In WA, the Aboriginal Heritage Act has been completely gutted, allowing for the destruction of sacred sites by mining companies and other developers. While developers will be able to appeal heritage decisions under the new regime, affected traditional owners will not. In October, the SA government introduced draconian new powers to usurp control of the Anangu Pitjantjatjara Yankunytjatjara (APY) Lands from the elected Aboriginal council.

In NSW, the Baird government moved in November to restrict all land rights claims over coastal areas, following a successful Aboriginal claim for some beach-front Crown Land on the Central Coast. The NSW Aboriginal Land Council mobilised supporters in one of the first demonstrations it has seriously supported in many years. The government backed down immediately—though they are still threatening to re-introduce similar provisions this year.

This successful protest action serves as an important lesson. Both Commonwealth and State governments are attacking Aboriginal interests with increasing ferocity. But unlike Howard’s concerted, poisonous NT Intervention campaign, these attacks are scatter-gun and politically fragile.

In late November, Aboriginal leaders from across Australia met for a “Freedom Summit” in Alice Springs to discuss the current crisis. There were representatives from a broad spectrum—from business minded Land Council officials, to grassroots fighters from Aboriginal Tent Embassies. All were reeling from the scale of the current attacks and condemned the “Recognise” campaign as tokenistic nonsense.
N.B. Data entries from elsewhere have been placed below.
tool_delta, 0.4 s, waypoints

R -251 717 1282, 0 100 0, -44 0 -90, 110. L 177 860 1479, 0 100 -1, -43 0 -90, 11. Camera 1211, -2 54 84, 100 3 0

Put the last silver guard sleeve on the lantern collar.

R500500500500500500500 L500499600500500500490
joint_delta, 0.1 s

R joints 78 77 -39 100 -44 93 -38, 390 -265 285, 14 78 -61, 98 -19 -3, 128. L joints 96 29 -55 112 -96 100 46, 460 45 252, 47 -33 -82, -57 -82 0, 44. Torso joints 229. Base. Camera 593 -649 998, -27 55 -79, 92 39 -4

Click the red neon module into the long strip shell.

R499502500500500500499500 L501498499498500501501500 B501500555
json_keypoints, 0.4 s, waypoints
The Freedom Summit has called for protest action in Canberra, starting on January 26, invasion day. The plan is to begin a sit-in outside of Parliament House and build up for larger protests when parliament opens.

Buses are already planned from Brisbane, Sydney, SA and WA, including from remote areas facing closures. On 13 February, the anniversary of Kevin Rudd’s “apology”, this sit-in will be joined by an important protest against the continuing forced removal of Aboriginal children.
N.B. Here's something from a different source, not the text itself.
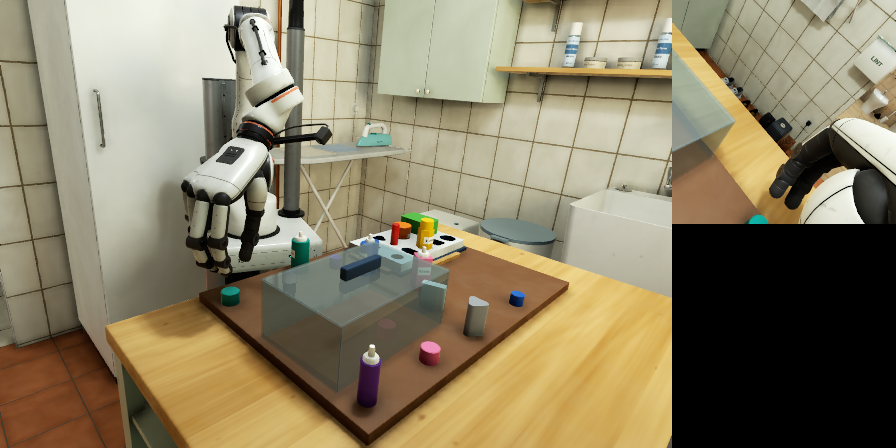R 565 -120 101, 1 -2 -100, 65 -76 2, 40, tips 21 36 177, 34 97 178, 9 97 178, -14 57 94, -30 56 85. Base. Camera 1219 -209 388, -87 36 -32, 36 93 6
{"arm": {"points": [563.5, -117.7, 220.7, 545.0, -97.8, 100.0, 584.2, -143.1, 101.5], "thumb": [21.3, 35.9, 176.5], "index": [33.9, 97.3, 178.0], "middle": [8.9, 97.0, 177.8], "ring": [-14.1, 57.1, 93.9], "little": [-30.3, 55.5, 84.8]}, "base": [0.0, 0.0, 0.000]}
Currently, the Freedom Summit is focussed on replacing Abbott’s hand-picked Indigenous Advisory Council with another Aboriginal body, yet to be constituted, which would be genuinely representative of Aboriginal interests.

What is desperately needed however is a serious of clear demands and a national strategy of mobilisation to beat back the vicious attacks being faced by communities across the country.

So far there has not been a single significant protest, anywhere in Australia, against the devastating cuts to Aboriginal services. In the context of a deeply unpopular austerity agenda, such protests would find real resonance and stand every chance of success, witness Abbott’s recent backdown on cuts to Medicare.

“Recognise” is masking a period of severe attack on Aboriginal communities which will result in more suicide, incarceration, child removal, unemployment, homelessness and preventable diseases. No tinkering with a thoroughly racist constitution can protect from these atrocities. Rebuilding a movement for Aboriginal rights that can confront them head on has never been more urgent.